Wrong: Logging complete input/output for every invocation. Why: Privacy concerns, storage explosion, noise. Right: Log metadata, summaries, and opt-in detailed logging.
"Score Once, Forget"
Wrong: Calculating quality score immediately after completion. Why: Misses delayed signals (did code work? was it reverted?). Right: Collect signals over time, recalculate periodically.
"Averages Only"
Wrong: Only tracking average quality scores. Why: Hides distribution, misses failure modes. Right: Track percentiles, failure rates, and patterns.
"No Baseline"
Wrong: Measuring quality without establishing baselines. Why: Can't detect improvement or regression. Right: Establish baselines per skill, compare trends.
Output Reports
Weekly Skill Health Report
# Skill Health Report - Week of 2025-01-13
## Overview
- Total invocations: 247
- Average quality: 78.3 (up 2.1 from last week)
- Error rate: 4.2% (down 1.8%)
## Top Performers
1. **wedding-immortalist** - 92.1 avg quality, 18 uses
2. **skill-coach** - 89.4 avg quality, 34 uses
3. **api-architect** - 87.2 avg quality, 22 uses
## Needs Attention
1. **legacy-code-converter** - 52.3 avg quality (down 15%)

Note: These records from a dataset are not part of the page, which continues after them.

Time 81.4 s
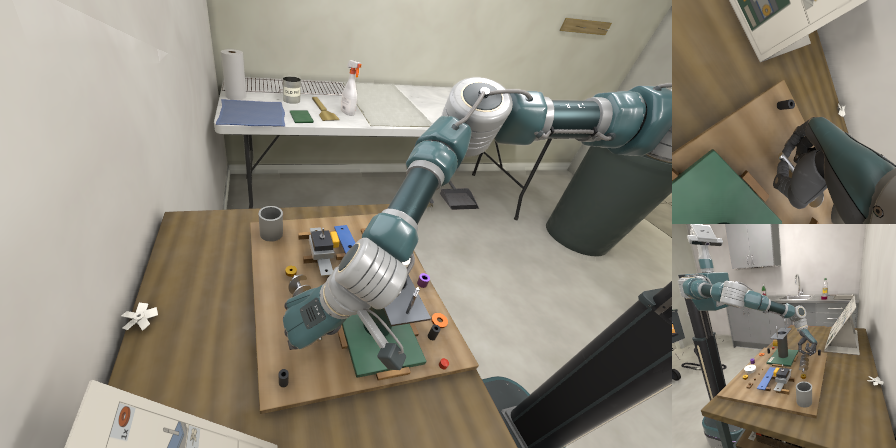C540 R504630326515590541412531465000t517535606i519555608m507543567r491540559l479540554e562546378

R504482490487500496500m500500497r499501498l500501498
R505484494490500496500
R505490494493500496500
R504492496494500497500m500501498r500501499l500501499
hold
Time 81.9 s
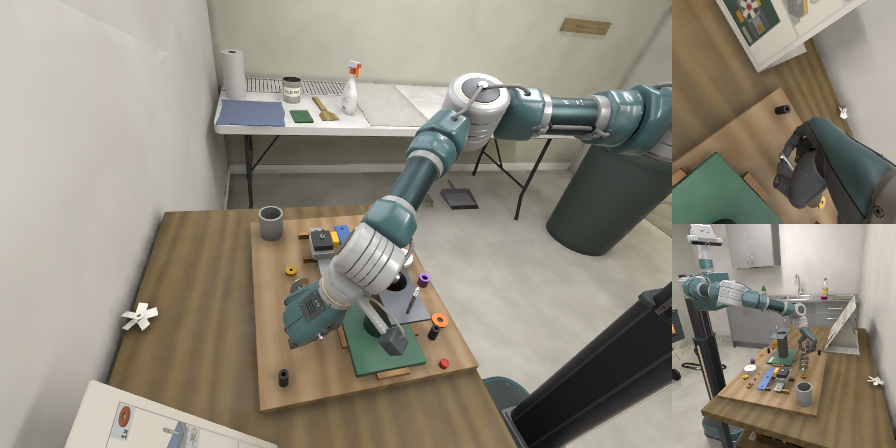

- Common issue: Missing dependency detection
- Suggested fix: Add dependency scanning step
## Improvement Opportunities
- `partner-text-coach`: Users frequently ask for tone adjustment
- `yard-landscaper`: High edit ratio on plant recommendations
Integration Points
- skill-coach: Feed quality data for skill improvements
- agent-creator: Use metrics when designing new skills
- automatic-stateful-prompt-improver: Quality signals for prompt optimization
Core Philosophy: What gets measured gets improved. Skill logging transforms intuition about skill quality into actionable data, enabling continuous improvement of the entire skill ecosystem.